The Legal History of Determination of Elastomer Shelf Life

The Legal History of Determination of Elastomer Shelf Life

The Legal History of Determination of Elastomer Shelf Life

Jun 04, 2015 Materials

Elastomers used in critical applications like seals determine the life of an application. Any defect in the elastomer has a direct impact on the functioning of the application. Breakage or other damage caused to the seal may also cause serious harm to the person handling the machine.

Hence, several rules have been implemented by the Government and other concerned parties regarding shelf life determination and regulation of elastomers used in seals. Shelf life of a product is defined as the time spent between manufacturing and usage/ installation.

We have followed the trail of the different regulations that led to implementation of ARP5316. Documented from the end of World War II to the present day, the history of shelf life-related rules and regulations are listed below.

Stages of Determination of Elastomer Shelf Life: WW-II till Date

elastomersThe following is the history of the regulations that were implemented regarding the shelf life of elastomeric seals:

  1. MIL-STD-1523 – Post WW-II, there was a need to determine the age of elastomeric seals used in critical applications. Several studies were conducted to calculate the said age. In 1974, it was concluded that a seal could be used within 12 quarters from the date of curing. This standard was revised to MIL-STD-1523 (A) in 1984, where the usage period was increased to 40 quarters. This standard was cancelled in 1995 since it was found to be limited in scope.
  1. EPRI NP-6608 – This standard was the direct result of the study conducted by Bruce Boyum and Jerral Rhoads. After extensive study, they gathered that the earlier studies were limited. They realized that elastomers reacted differently during the processes of natural and accelerated aging. Furthermore, the fatigue life of some materials increased with time, and of others, fatigue life increased over the same period. They concluded that if elastomeric seals were stored correctly according to the materials used, they could last for a longer period than that dictated by MIL-STD-1523.
  1. AS1933A – AS1933 was used as reference upon cancellation of MIL-STD-1523. This study did not bind aerospace seals by any shelf life regulations. This was an unsure period for the entire industry as manufacturers and buyers alike insisted on shelf life of elastomeric seals.
  1. ARP5316 – Aerospace Recommended Practice (ARP)-5316 is the standard in use as of date, which is issued by Society of Aerospace Engineers (SAE). It was created to provide clarity to manufacturers and buyers. It also provides a clear structure regarding the shelf life of elastomeric seals.

Along with other requirements that are in line with ISO 2230:2002 standards, traceability should also be factored into timely usage of seals. The date of manufacturing of raw materials should be recorded on the day materials are purchased. Complete control of this information will help in correctly determining the shelf life of a product. The date when the seals were cured should be recorded and made available to the buyers as well. Traceability of raw materials should be directly integrated into the workflow. This will help the end user store and use the product correctly.

  1. ISO 2230:2002 – Most manufacturers also comply with ISO 2230:2002 standards. This international guideline has helped optimize the process of storage:

             –  Proper Storage of Elastomeric Seals

The following rules regarding storage of elastomeric seals should be followed:

– Should be stored at temperatures between –30 °C and 25 °C

– Depending on the location, the level of humidity in the air should not exceed                  65-75%. The humidity on the air is irrelevant if the seals are stored in moisture-                   proof bags or containers.

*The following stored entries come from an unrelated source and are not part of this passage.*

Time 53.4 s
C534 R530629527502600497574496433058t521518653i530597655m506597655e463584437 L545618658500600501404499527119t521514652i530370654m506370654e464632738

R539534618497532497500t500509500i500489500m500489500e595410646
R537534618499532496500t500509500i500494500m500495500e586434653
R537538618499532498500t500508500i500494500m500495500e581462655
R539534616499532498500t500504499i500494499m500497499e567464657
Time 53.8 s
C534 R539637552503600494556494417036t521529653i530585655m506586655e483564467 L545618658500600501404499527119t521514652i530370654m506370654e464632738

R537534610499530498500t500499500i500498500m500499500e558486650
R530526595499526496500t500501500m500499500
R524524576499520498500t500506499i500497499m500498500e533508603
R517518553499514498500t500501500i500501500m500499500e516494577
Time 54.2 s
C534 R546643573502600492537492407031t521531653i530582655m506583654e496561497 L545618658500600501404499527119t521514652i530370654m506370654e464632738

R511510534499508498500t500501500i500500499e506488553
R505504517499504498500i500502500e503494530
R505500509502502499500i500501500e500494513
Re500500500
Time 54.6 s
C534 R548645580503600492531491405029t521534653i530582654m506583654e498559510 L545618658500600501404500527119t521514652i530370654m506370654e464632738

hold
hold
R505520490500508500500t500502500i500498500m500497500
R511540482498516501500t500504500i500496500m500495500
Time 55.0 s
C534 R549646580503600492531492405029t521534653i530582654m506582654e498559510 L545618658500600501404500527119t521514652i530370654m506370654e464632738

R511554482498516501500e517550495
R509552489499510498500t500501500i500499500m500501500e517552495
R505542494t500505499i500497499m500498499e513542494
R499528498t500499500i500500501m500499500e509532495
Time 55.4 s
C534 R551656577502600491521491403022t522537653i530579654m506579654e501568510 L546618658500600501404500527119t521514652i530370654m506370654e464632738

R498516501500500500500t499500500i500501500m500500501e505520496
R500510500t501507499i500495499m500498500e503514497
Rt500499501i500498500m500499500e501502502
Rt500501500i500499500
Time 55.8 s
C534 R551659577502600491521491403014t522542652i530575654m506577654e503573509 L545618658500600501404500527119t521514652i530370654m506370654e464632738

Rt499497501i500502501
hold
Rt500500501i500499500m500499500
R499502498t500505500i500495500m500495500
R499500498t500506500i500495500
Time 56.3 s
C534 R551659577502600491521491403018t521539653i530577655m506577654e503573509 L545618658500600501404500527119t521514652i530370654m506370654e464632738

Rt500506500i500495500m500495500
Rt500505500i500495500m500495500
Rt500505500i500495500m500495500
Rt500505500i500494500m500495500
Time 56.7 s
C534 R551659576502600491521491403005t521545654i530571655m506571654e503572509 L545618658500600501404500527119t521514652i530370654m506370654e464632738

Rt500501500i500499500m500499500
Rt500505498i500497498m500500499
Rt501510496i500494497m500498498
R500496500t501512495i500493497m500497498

– The seals should not be exposed to direct sunlight or intense artificial                   light.

– The seals should not be stored in or around spaces storing ozone-                                      generating equipment.

– The products should also be kept at a safe distance from harmful vapors                      and products, and electric and magnetic fields.

                – The seals should not be stored outdoors at any cost.

– The products should be stored in a way that the ones at the bottom of the pile do                    not undergo any physical deformities.

Shelf-life Recommendation

If the above storage recommendations are followed, the seals can be stored for four to ten years depending on the materials used.

Most elastomeric materials can be stored for indefinite periods of time. However, as a buyer it important to pay heed to the date of curing of the seals to determine the correct time frame for safe usage of the seals. Since safety of applications and users is dependent on this product, it is essential that the relevant controls and systems be in place for data recording and storage of the products.

Packaging of the products plays an important role in shelf life determination. The reason being that from the date of manufacture to the date of usage, the packaging will have direct influence on the product and its materials. Hence, manufacturers should ensure the packaging is in accordance with the guidelines laid down by ARP5316.